Now I can generate consistent numbers in an infinite number of ways, like the number of letters in the name * age * years of education * number of employers. This would come out as 35 840 for Joe Smith and 247 for Samantha Smith. But I wan't it to be a number between 1-30 where Samantha is closer to 25-30 and Joe is closer to 1-5.

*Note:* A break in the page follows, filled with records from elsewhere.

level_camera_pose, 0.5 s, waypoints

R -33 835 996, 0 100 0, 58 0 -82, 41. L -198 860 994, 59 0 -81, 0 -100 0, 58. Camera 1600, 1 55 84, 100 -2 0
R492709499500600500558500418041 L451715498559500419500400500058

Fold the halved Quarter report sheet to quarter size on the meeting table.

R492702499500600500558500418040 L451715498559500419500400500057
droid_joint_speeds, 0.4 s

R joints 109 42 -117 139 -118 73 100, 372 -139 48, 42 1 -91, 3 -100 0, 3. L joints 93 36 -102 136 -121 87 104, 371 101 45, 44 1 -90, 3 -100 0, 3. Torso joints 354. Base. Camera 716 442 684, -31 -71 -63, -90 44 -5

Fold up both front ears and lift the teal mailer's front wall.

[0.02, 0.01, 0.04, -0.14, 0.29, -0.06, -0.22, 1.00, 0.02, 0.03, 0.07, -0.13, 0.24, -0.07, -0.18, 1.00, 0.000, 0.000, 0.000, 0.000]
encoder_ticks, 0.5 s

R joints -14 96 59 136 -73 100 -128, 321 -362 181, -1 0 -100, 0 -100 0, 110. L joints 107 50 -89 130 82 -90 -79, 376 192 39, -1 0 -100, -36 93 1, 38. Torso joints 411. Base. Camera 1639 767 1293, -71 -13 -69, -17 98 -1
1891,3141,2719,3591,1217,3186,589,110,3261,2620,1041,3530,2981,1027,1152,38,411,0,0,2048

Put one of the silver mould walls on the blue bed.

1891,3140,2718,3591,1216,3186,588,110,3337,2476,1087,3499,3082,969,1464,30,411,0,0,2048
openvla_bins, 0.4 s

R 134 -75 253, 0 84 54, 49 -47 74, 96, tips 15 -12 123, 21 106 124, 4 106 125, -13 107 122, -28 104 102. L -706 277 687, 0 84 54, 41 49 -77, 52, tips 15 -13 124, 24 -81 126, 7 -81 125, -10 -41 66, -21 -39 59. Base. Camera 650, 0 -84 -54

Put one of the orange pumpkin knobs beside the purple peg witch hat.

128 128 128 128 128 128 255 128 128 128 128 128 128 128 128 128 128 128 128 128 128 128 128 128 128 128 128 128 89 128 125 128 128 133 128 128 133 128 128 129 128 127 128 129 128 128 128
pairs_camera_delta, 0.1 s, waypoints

Maybe this is more of a math problem than a programming problem, but I have seen a lot of "What's your pirate name?" and similar apps out there and I can't figure out how they work. "What's your pirate name?" might be a bad example, since it's probably completely random and I wan't my variables to matter some, but the idea is the same.
What I have tried
I tried adding weights to variable groups so I would get an easier number to use in my calculations.
Age
01-20 5
20-30 4
30-40 3
40-50 2
...
Years of education
00-01 0
01-02 1
02-03 2
04-05 3
...
Add them together and play around with those numbers, but there was a lot of problems like everyone ending up in pretty much the same mid-range (no one got to be CEO or dishwasher, everyone was somewhere in the middle), not to mention how messy the code was.
Is there a good way to accomplish what I want to do without having to build a massive math engine?
int numberOfTitles = 30;
var semiRandomID = person.Name.GetHashCode()
^ person.NumberOfPreviousEmployers.GetHashCode()
^ person.NumberOfYearsEducation.GetHashCode()
^ person.Age.GetHashCode();
var semiRandomTitle = Math.Abs(semiRandomID) % numberOfTitles;
// adjust semiRandomTitle as you see fit
semiRandomTitle += ((person.Age / 10) - 2);
semiRandomTitle += (person.NumberOfYearsEducation / 2);
The semiRandomID is a number that is generated from unique hashes of each component. The numbers are unique so that you will always generate the same number for "Joe" for example, but they don't mean anything. It's just a number. So we take all those unique numbers and generate one job title out of the 30 available. Every person has the same chance to get each job title (probably some math freak will proof that there's egde cases to the contrary, but for all practical, non-cryptographic means, it's sufficient).
Now each person has one job title assigned that looks random. However, as it's math and not randomness, they will get the same every time.
Now lets assume Joe got Taxi-Driver, the number 20. However, he has 10 years of formal education, so you decide you want to have that aspect have some weight. You could just add the years onto the job title number, but that would make anyone with 30 years of college parties CEO, so you decide (arbitrarily) that each year of education counts for half a job title. You add (NumberOfYearsEducation / 2) to the job title.
Lets assume Jane got CIO, the number 5. However, she is only 22 years old, a little young to be that high on the list. Again, you could just add the years onto the job title number, but that would make anyone with 30 years of age a CEO, so you decide (arbitrarily) that each year counts as 1/10 of a job title. In addition, you think that being very young should instead subtract from the job title. All years below the first 20 should indeed be a negative weight. So the formula would be ((Age / 10) - 2). One point for each 10 years of age, with the first 2 counting as negative.